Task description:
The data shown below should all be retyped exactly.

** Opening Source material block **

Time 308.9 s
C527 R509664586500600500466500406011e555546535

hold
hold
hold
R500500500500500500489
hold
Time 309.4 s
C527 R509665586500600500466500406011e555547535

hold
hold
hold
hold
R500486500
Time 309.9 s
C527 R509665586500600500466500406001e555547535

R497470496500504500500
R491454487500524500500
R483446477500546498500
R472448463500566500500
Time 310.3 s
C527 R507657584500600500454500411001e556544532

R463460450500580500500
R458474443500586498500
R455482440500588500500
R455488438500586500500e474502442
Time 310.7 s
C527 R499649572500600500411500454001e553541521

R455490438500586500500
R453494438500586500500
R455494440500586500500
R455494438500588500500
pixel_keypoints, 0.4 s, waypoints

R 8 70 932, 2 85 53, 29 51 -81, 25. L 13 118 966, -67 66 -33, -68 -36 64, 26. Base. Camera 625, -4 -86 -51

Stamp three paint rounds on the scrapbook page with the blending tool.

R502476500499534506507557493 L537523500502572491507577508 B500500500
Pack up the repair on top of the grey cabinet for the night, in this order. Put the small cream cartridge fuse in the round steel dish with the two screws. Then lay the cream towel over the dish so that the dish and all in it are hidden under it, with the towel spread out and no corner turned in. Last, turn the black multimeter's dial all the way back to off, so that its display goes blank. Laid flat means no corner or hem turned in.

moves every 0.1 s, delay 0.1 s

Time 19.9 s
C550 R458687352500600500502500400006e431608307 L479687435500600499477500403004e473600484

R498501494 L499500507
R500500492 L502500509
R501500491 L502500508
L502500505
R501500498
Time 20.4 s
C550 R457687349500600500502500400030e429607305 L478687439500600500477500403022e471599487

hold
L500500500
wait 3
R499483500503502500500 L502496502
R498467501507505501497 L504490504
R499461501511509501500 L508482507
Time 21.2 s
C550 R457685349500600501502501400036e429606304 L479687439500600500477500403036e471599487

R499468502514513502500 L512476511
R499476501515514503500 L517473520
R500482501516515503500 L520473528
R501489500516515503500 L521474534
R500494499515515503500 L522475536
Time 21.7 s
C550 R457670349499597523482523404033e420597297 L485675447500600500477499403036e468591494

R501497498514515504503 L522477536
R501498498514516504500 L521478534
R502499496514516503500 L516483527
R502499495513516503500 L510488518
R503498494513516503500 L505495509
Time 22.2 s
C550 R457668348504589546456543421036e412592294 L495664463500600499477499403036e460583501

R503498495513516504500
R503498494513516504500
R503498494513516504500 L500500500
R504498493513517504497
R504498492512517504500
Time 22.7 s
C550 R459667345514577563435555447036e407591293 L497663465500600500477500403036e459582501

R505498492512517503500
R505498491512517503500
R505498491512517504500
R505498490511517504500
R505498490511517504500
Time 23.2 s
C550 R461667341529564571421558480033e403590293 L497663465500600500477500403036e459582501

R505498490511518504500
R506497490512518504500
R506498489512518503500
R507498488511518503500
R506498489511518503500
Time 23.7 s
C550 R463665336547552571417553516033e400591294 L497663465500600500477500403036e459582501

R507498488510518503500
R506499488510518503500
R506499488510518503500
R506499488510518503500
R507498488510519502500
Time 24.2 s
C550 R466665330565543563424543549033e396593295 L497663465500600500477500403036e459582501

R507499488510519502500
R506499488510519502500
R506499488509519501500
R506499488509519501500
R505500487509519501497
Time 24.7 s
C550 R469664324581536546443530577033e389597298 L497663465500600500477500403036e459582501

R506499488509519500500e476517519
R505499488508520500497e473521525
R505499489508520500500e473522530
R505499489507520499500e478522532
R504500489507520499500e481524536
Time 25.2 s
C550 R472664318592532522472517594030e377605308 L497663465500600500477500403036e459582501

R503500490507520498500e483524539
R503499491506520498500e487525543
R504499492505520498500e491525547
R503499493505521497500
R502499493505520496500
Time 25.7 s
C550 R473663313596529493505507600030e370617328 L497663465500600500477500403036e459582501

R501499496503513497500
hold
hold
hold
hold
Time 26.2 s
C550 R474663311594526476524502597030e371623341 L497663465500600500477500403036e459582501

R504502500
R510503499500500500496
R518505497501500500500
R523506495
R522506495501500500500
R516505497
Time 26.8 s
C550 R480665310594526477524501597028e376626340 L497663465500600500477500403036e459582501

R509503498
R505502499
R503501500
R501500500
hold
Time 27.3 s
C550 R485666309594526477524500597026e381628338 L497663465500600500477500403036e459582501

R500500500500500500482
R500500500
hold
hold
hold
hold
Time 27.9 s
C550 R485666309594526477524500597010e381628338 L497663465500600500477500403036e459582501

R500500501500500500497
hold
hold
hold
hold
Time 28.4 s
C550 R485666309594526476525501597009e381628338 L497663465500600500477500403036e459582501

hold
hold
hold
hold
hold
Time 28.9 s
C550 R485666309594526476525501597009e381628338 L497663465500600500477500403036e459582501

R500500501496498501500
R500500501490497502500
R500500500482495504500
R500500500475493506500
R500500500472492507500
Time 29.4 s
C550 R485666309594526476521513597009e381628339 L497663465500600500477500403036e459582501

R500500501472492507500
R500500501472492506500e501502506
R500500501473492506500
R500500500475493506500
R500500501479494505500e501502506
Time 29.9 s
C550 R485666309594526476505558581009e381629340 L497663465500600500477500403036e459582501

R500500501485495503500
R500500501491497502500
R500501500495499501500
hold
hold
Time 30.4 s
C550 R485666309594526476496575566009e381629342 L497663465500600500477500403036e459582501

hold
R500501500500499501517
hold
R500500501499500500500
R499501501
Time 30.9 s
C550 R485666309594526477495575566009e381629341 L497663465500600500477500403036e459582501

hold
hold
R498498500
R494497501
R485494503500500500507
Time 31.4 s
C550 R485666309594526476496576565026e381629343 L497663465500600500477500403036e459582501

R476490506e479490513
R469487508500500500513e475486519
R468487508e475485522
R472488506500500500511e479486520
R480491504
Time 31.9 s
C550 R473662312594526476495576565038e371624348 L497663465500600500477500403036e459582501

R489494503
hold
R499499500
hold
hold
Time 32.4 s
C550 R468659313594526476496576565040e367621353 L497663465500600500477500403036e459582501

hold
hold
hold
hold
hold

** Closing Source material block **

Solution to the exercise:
Time 308.9 s
C527 R509664586500600500466500406011e555546535

hold
hold
hold
R500500500500500500489
hold
Time 309.4 s
C527 R509665586500600500466500406011e555547535

hold
hold
hold
hold
R500486500
Time 309.9 s
C527 R509665586500600500466500406001e555547535

R497470496500504500500
R491454487500524500500
R483446477500546498500
R472448463500566500500
Time 310.3 s
C527 R507657584500600500454500411001e556544532

R463460450500580500500
R458474443500586498500
R455482440500588500500
R455488438500586500500e474502442
Time 310.7 s
C527 R499649572500600500411500454001e553541521

R455490438500586500500
R453494438500586500500
R455494440500586500500
R455494438500588500500
pixel_keypoints, 0.4 s, waypoints

R 8 70 932, 2 85 53, 29 51 -81, 25. L 13 118 966, -67 66 -33, -68 -36 64, 26. Base. Camera 625, -4 -86 -51

Stamp three paint rounds on the scrapbook page with the blending tool.

R502476500499534506507557493 L537523500502572491507577508 B500500500
Pack up the repair on top of the grey cabinet for the night, in this order. Put the small cream cartridge fuse in the round steel dish with the two screws. Then lay the cream towel over the dish so that the dish and all in it are hidden under it, with the towel spread out and no corner turned in. Last, turn the black multimeter's dial all the way back to off, so that its display goes blank. Laid flat means no corner or hem turned in.

moves every 0.1 s, delay 0.1 s

Time 19.9 s
C550 R458687352500600500502500400006e431608307 L479687435500600499477500403004e473600484

R498501494 L499500507
R500500492 L502500509
R501500491 L502500508
L502500505
R501500498
Time 20.4 s
C550 R457687349500600500502500400030e429607305 L478687439500600500477500403022e471599487

hold
L500500500
wait 3
R499483500503502500500 L502496502
R498467501507505501497 L504490504
R499461501511509501500 L508482507
Time 21.2 s
C550 R457685349500600501502501400036e429606304 L479687439500600500477500403036e471599487

R499468502514513502500 L512476511
R499476501515514503500 L517473520
R500482501516515503500 L520473528
R501489500516515503500 L521474534
R500494499515515503500 L522475536
Time 21.7 s
C550 R457670349499597523482523404033e420597297 L485675447500600500477499403036e468591494

R501497498514515504503 L522477536
R501498498514516504500 L521478534
R502499496514516503500 L516483527
R502499495513516503500 L510488518
R503498494513516503500 L505495509
Time 22.2 s
C550 R457668348504589546456543421036e412592294 L495664463500600499477499403036e460583501

R503498495513516504500
R503498494513516504500
R503498494513516504500 L500500500
R504498493513517504497
R504498492512517504500
Time 22.7 s
C550 R459667345514577563435555447036e407591293 L497663465500600500477500403036e459582501

R505498492512517503500
R505498491512517503500
R505498491512517504500
R505498490511517504500
R505498490511517504500
Time 23.2 s
C550 R461667341529564571421558480033e403590293 L497663465500600500477500403036e459582501

R505498490511518504500
R506497490512518504500
R506498489512518503500
R507498488511518503500
R506498489511518503500
Time 23.7 s
C550 R463665336547552571417553516033e400591294 L497663465500600500477500403036e459582501

R507498488510518503500
R506499488510518503500
R506499488510518503500
R506499488510518503500
R507498488510519502500
Time 24.2 s
C550 R466665330565543563424543549033e396593295 L497663465500600500477500403036e459582501

R507499488510519502500
R506499488510519502500
R506499488509519501500
R506499488509519501500
R505500487509519501497
Time 24.7 s
C550 R469664324581536546443530577033e389597298 L497663465500600500477500403036e459582501

R506499488509519500500e476517519
R505499488508520500497e473521525
R505499489508520500500e473522530
R505499489507520499500e478522532
R504500489507520499500e481524536
Time 25.2 s
C550 R472664318592532522472517594030e377605308 L497663465500600500477500403036e459582501

R503500490507520498500e483524539
R503499491506520498500e487525543
R504499492505520498500e491525547
R503499493505521497500
R502499493505520496500
Time 25.7 s
C550 R473663313596529493505507600030e370617328 L497663465500600500477500403036e459582501

R501499496503513497500
hold
hold
hold
hold
Time 26.2 s
C550 R474663311594526476524502597030e371623341 L497663465500600500477500403036e459582501

R504502500
R510503499500500500496
R518505497501500500500
R523506495
R522506495501500500500
R516505497
Time 26.8 s
C550 R480665310594526477524501597028e376626340 L497663465500600500477500403036e459582501

R509503498
R505502499
R503501500
R501500500
hold
Time 27.3 s
C550 R485666309594526477524500597026e381628338 L497663465500600500477500403036e459582501

R500500500500500500482
R500500500
hold
hold
hold
hold
Time 27.9 s
C550 R485666309594526477524500597010e381628338 L497663465500600500477500403036e459582501

R500500501500500500497
hold
hold
hold
hold
Time 28.4 s
C550 R485666309594526476525501597009e381628338 L497663465500600500477500403036e459582501

hold
hold
hold
hold
hold
Time 28.9 s
C550 R485666309594526476525501597009e381628338 L497663465500600500477500403036e459582501

R500500501496498501500
R500500501490497502500
R500500500482495504500
R500500500475493506500
R500500500472492507500
Time 29.4 s
C550 R485666309594526476521513597009e381628339 L497663465500600500477500403036e459582501

R500500501472492507500
R500500501472492506500e501502506
R500500501473492506500
R500500500475493506500
R500500501479494505500e501502506
Time 29.9 s
C550 R485666309594526476505558581009e381629340 L497663465500600500477500403036e459582501

R500500501485495503500
R500500501491497502500
R500501500495499501500
hold
hold
Time 30.4 s
C550 R485666309594526476496575566009e381629342 L497663465500600500477500403036e459582501

hold
R500501500500499501517
hold
R500500501499500500500
R499501501
Time 30.9 s
C550 R485666309594526477495575566009e381629341 L497663465500600500477500403036e459582501

hold
hold
R498498500
R494497501
R485494503500500500507
Time 31.4 s
C550 R485666309594526476496576565026e381629343 L497663465500600500477500403036e459582501

R476490506e479490513
R469487508500500500513e475486519
R468487508e475485522
R472488506500500500511e479486520
R480491504
Time 31.9 s
C550 R473662312594526476495576565038e371624348 L497663465500600500477500403036e459582501

R489494503
hold
R499499500
hold
hold
Time 32.4 s
C550 R468659313594526476496576565040e367621353 L497663465500600500477500403036e459582501

hold
hold
hold
hold
hold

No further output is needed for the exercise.